Taxation of carried interest in the Netherlands
You can be rewarded for your work in various ways. The most common rewards are salary, bonus, or profit-sharing. But maybe you have been rewarded through a carried interest (in Dutch: lucratief belang)? But what is carried interest, and what about its taxation? In this article, we will highlight that.
When are we talking about a carried interest?
Carried interest is actually an outstanding reward for work. Often to specific people within a company, such as management. It usually concerns shares that can yield a very high return. Here are a few examples of a carried interest:
- You get the opportunity to buy shares in the company where you work for a low purchase price (acquisition price lower than the market value).
- The company has different types of shares, and you are rewarded with a special share of a company.
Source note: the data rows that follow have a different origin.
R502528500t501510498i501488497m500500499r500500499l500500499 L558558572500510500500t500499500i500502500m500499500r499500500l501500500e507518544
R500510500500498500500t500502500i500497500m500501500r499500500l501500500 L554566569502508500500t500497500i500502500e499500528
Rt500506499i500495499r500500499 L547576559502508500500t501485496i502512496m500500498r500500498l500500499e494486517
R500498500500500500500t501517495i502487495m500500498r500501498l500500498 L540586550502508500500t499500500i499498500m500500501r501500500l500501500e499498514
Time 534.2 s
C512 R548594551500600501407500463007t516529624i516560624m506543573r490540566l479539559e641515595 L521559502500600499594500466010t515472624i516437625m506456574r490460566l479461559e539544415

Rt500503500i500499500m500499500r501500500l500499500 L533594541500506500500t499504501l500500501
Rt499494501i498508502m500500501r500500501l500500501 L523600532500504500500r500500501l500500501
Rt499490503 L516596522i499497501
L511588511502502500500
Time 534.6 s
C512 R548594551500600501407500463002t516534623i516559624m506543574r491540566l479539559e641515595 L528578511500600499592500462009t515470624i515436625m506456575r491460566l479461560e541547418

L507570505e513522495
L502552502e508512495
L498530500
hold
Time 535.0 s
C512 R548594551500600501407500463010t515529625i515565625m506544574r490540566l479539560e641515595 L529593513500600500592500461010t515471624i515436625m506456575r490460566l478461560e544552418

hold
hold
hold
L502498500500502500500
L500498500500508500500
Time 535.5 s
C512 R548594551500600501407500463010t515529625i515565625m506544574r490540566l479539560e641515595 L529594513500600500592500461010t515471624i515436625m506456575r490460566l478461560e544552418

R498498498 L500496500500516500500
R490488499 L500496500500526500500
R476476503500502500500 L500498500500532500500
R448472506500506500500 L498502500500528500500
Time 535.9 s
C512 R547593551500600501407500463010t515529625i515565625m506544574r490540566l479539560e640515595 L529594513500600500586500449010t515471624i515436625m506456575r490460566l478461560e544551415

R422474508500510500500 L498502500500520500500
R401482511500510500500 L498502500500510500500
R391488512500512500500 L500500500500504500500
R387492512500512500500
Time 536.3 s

These have more advantages than the ‘ordinary’ shares. Also, the proportion of the other types of shares must be less than 10% of the total share capital.
- You will receive preference shares with a minimum return of 15% per year.
Carried interest and the Dutch tax authorities
How is the gain from carried interest taxed in the Netherlands? Usually, shares are taxed in box 2 or box 3. If the shares fall into box 2, you pay 26.9% tax on the dividend. For box 3, the Dutch tax authorities calculate a deemed profit, with the result that you pay approximately between 0.5% and 1.7% income tax on the value of your assets (so no capital gains tax). However, for carries interest, it works a little bit differently.
Carried interest is included in box 1 (result from other activities). The levy only takes place upon sale or realization, which means that dividends or other results will be taxed in box 1. In 2022, the highest rate is 49.50%, which is a lot higher than the tax rate of box 2 and box 3. The carried interest is simply seen as income; that is why it is taxed at the progressive rate of box 1. Not very attractive from a tax point of view.
Loss from carried interest
The profit obtained from a carried interest is taxed the same as profit from a business. Luckily, if you lose money on carried interest, you may deduct this loss from your taxable income in box 1.
Carried interest or substantial interest?
A carried interest should not be confused with a substantial interest. You have a substantial interest (box 2) when you have at least 5% of the shares in a company (bv/nv). There is a loophole so that carried interest can be taxed in box 2 (income from a substantial interest). It is only possible if the carried interest is indirectly held through a holding company. The levy may take place in box 2 if at least 95% of this benefit is paid to the shareholder.